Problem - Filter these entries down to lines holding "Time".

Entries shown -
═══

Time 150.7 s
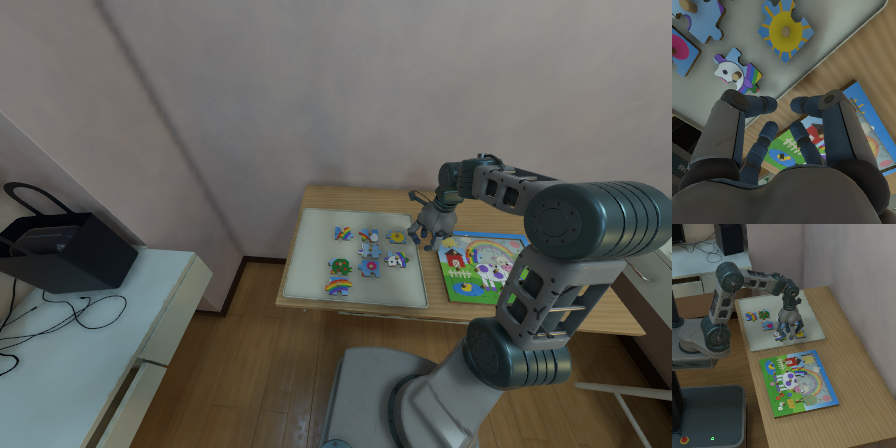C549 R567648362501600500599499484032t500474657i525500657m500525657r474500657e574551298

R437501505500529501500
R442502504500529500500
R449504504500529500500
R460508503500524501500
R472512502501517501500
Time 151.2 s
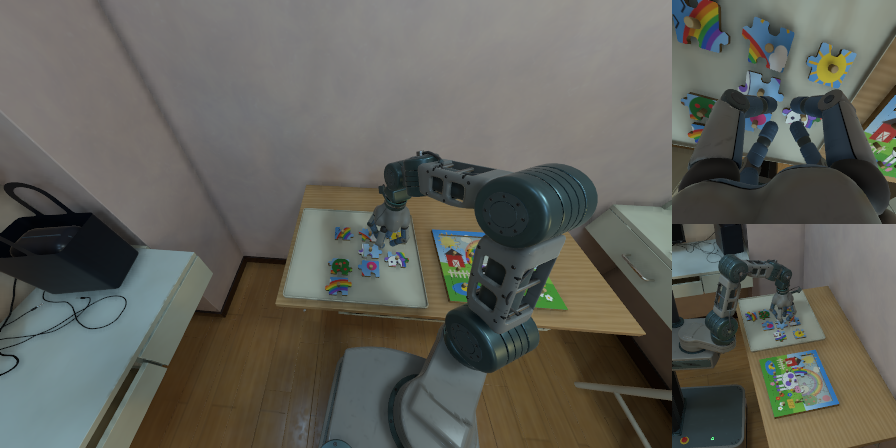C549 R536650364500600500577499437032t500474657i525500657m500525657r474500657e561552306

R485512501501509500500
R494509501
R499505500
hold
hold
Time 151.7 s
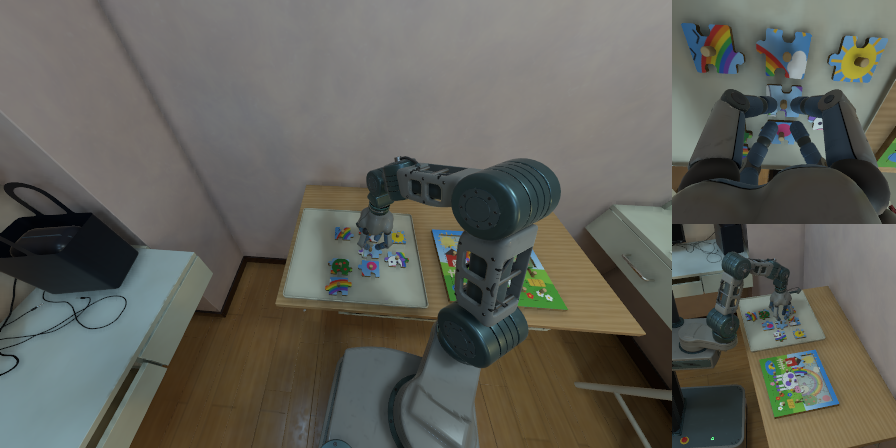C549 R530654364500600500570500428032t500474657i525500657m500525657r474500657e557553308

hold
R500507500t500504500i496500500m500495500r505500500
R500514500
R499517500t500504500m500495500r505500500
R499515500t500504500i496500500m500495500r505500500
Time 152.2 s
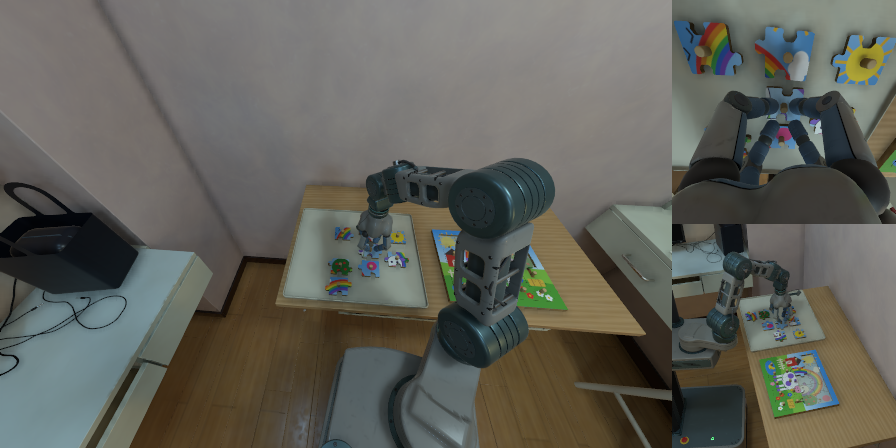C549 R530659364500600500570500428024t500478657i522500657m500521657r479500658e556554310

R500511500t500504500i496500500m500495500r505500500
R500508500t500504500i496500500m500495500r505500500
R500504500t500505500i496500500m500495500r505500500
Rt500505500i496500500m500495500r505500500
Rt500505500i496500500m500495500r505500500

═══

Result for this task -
Time 150.7 s
Time 151.2 s
Time 151.7 s
Time 152.2 s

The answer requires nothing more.